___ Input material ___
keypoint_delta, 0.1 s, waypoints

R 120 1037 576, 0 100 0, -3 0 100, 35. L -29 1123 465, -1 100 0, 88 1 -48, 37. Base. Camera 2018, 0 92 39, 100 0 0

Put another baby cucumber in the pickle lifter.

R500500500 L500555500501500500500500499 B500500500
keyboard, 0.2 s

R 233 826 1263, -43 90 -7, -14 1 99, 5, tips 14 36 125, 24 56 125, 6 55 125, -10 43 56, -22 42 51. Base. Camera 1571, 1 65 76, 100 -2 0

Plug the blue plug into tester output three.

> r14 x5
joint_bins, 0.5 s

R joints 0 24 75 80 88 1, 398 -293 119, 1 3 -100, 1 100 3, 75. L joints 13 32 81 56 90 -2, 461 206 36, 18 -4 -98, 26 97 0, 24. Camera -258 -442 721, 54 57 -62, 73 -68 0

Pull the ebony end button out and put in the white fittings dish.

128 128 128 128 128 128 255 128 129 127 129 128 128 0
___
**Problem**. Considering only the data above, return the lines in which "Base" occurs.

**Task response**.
R 120 1037 576, 0 100 0, -3 0 100, 35. L -29 1123 465, -1 100 0, 88 1 -48, 37. Base. Camera 2018, 0 92 39, 100 0 0
R 233 826 1263, -43 90 -7, -14 1 99, 5, tips 14 36 125, 24 56 125, 6 55 125, -10 43 56, -22 42 51. Base. Camera 1571, 1 65 76, 100 -2 0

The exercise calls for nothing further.